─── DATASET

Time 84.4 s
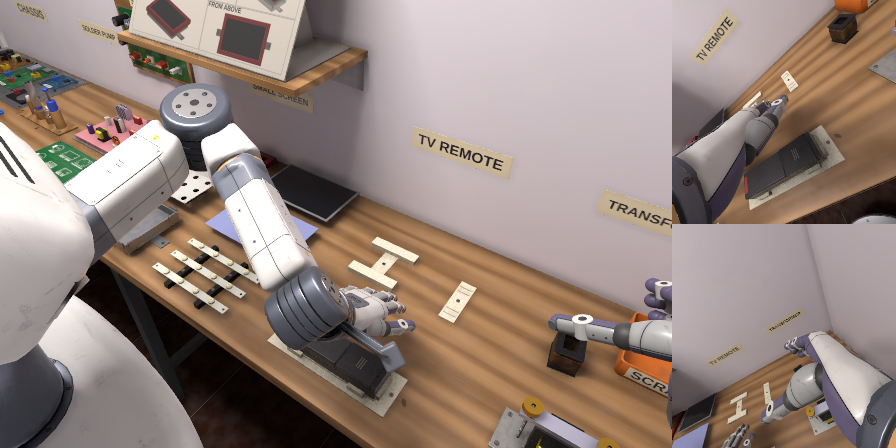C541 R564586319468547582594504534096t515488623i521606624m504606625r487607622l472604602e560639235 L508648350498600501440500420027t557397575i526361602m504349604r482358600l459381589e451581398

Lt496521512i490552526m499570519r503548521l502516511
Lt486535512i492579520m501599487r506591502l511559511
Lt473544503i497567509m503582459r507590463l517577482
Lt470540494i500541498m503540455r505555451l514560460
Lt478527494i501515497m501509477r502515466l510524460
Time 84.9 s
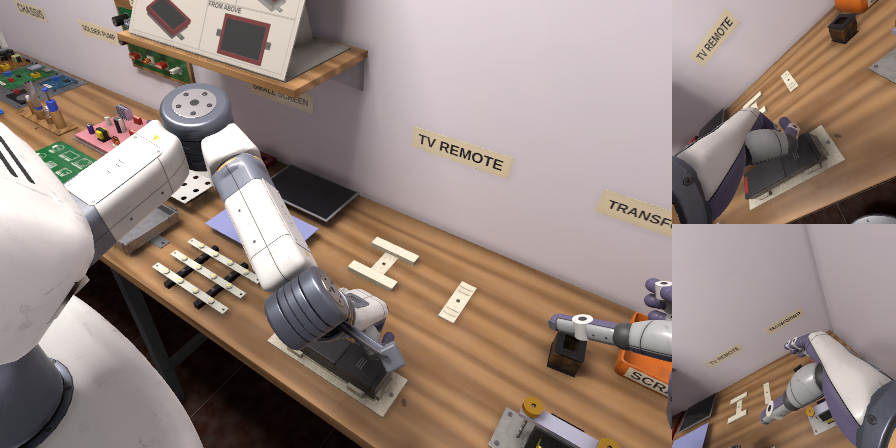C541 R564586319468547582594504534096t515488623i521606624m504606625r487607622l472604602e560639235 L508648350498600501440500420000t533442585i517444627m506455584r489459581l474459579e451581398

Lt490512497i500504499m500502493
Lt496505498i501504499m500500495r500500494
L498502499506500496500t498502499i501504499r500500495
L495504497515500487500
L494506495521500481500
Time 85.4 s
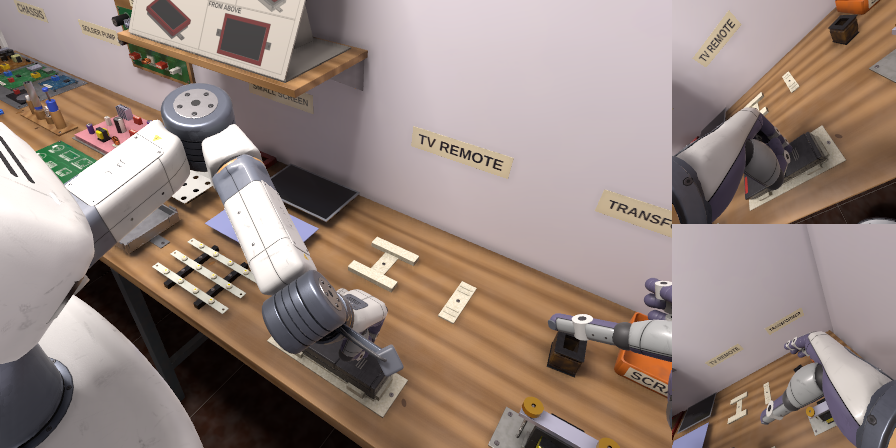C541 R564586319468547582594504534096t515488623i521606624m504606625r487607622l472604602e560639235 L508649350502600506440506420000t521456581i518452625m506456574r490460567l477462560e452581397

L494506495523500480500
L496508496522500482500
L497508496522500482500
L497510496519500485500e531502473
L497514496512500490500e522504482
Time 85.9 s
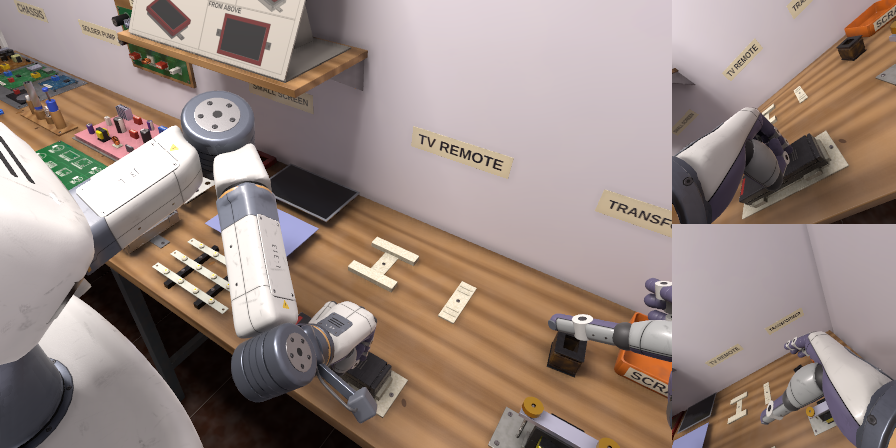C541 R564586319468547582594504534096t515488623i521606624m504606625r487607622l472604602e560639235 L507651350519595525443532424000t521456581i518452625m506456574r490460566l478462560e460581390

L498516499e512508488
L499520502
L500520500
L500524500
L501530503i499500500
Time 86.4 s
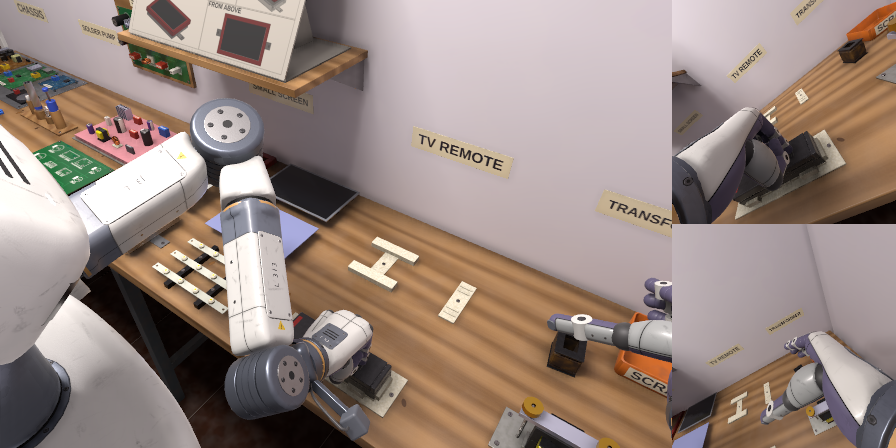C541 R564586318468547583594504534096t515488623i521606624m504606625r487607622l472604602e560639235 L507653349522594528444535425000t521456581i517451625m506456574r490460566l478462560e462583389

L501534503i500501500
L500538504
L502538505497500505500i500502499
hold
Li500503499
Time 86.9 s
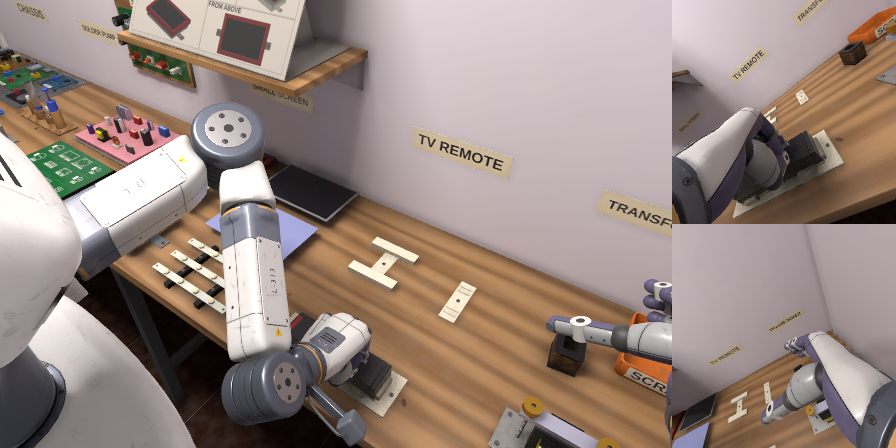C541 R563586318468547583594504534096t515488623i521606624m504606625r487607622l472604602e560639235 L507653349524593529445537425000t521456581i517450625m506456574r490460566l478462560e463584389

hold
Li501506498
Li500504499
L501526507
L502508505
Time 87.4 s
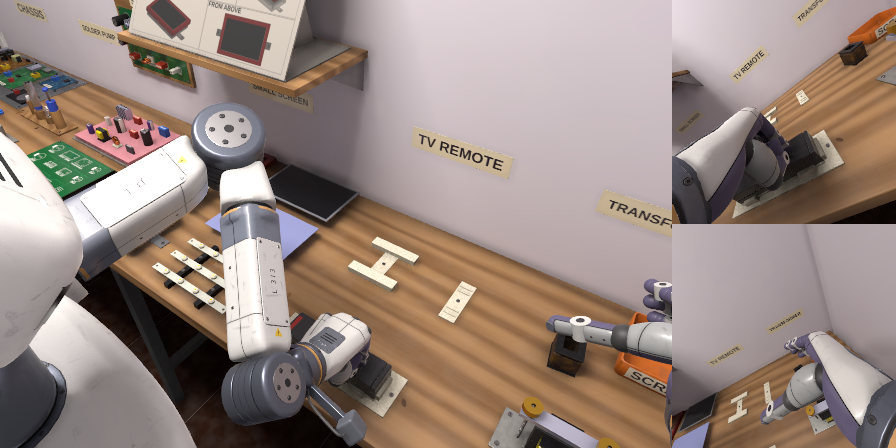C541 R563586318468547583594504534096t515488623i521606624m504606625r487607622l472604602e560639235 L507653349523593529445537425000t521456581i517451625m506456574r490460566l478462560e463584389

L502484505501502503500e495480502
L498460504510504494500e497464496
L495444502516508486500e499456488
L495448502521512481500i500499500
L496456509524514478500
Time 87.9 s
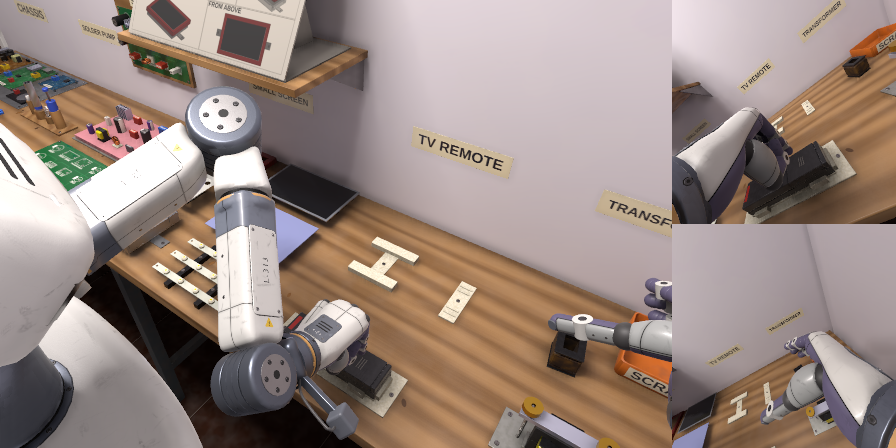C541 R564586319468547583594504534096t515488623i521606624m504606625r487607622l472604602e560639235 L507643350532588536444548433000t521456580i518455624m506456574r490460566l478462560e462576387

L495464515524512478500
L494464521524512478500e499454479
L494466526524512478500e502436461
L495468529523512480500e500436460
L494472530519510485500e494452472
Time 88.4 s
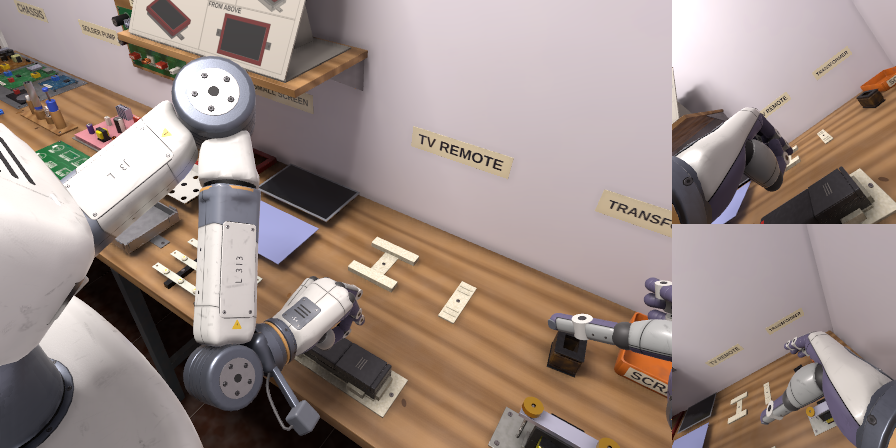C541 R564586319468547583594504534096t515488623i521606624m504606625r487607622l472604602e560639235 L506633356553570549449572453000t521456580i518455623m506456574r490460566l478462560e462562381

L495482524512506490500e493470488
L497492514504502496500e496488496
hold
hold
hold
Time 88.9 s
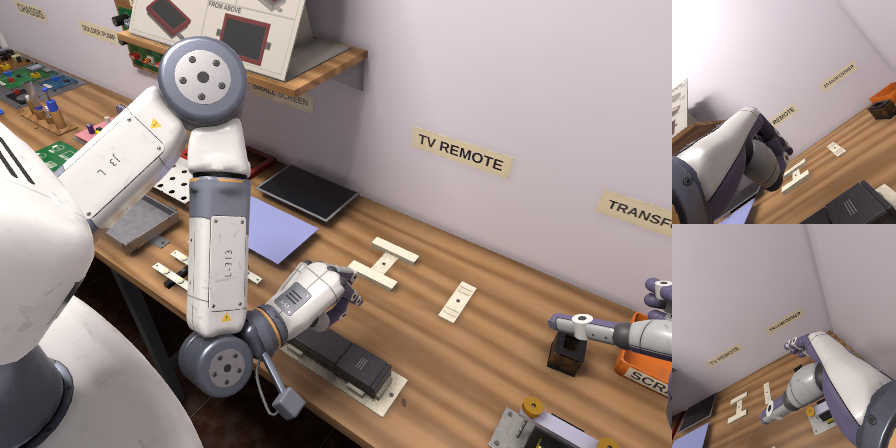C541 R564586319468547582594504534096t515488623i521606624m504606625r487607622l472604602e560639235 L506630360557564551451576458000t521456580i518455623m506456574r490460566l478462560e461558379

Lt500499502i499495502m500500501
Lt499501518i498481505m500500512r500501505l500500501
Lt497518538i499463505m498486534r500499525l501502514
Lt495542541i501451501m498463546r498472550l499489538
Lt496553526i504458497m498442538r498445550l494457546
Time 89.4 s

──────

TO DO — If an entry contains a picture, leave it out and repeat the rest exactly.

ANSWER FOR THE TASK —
Time 84.4 s
C541 R564586319468547582594504534096t515488623i521606624m504606625r487607622l472604602e560639235 L508648350498600501440500420027t557397575i526361602m504349604r482358600l459381589e451581398

Lt496521512i490552526m499570519r503548521l502516511
Lt486535512i492579520m501599487r506591502l511559511
Lt473544503i497567509m503582459r507590463l517577482
Lt470540494i500541498m503540455r505555451l514560460
Lt478527494i501515497m501509477r502515466l510524460
Time 84.9 s
C541 R564586319468547582594504534096t515488623i521606624m504606625r487607622l472604602e560639235 L508648350498600501440500420000t533442585i517444627m506455584r489459581l474459579e451581398

Lt490512497i500504499m500502493
Lt496505498i501504499m500500495r500500494
L498502499506500496500t498502499i501504499r500500495
L495504497515500487500
L494506495521500481500
Time 85.4 s
C541 R564586319468547582594504534096t515488623i521606624m504606625r487607622l472604602e560639235 L508649350502600506440506420000t521456581i518452625m506456574r490460567l477462560e452581397

L494506495523500480500
L496508496522500482500
L497508496522500482500
L497510496519500485500e531502473
L497514496512500490500e522504482
Time 85.9 s
C541 R564586319468547582594504534096t515488623i521606624m504606625r487607622l472604602e560639235 L507651350519595525443532424000t521456581i518452625m506456574r490460566l478462560e460581390

L498516499e512508488
L499520502
L500520500
L500524500
L501530503i499500500
Time 86.4 s
C541 R564586318468547583594504534096t515488623i521606624m504606625r487607622l472604602e560639235 L507653349522594528444535425000t521456581i517451625m506456574r490460566l478462560e462583389

L501534503i500501500
L500538504
L502538505497500505500i500502499
hold
Li500503499
Time 86.9 s
C541 R563586318468547583594504534096t515488623i521606624m504606625r487607622l472604602e560639235 L507653349524593529445537425000t521456581i517450625m506456574r490460566l478462560e463584389

hold
Li501506498
Li500504499
L501526507
L502508505
Time 87.4 s
C541 R563586318468547583594504534096t515488623i521606624m504606625r487607622l472604602e560639235 L507653349523593529445537425000t521456581i517451625m506456574r490460566l478462560e463584389

L502484505501502503500e495480502
L498460504510504494500e497464496
L495444502516508486500e499456488
L495448502521512481500i500499500
L496456509524514478500
Time 87.9 s
C541 R564586319468547583594504534096t515488623i521606624m504606625r487607622l472604602e560639235 L507643350532588536444548433000t521456580i518455624m506456574r490460566l478462560e462576387

L495464515524512478500
L494464521524512478500e499454479
L494466526524512478500e502436461
L495468529523512480500e500436460
L494472530519510485500e494452472
Time 88.4 s
C541 R564586319468547583594504534096t515488623i521606624m504606625r487607622l472604602e560639235 L506633356553570549449572453000t521456580i518455623m506456574r490460566l478462560e462562381

L495482524512506490500e493470488
L497492514504502496500e496488496
hold
hold
hold
Time 88.9 s
C541 R564586319468547582594504534096t515488623i521606624m504606625r487607622l472604602e560639235 L506630360557564551451576458000t521456580i518455623m506456574r490460566l478462560e461558379

Lt500499502i499495502m500500501
Lt499501518i498481505m500500512r500501505l500500501
Lt497518538i499463505m498486534r500499525l501502514
Lt495542541i501451501m498463546r498472550l499489538
Lt496553526i504458497m498442538r498445550l494457546
Time 89.4 s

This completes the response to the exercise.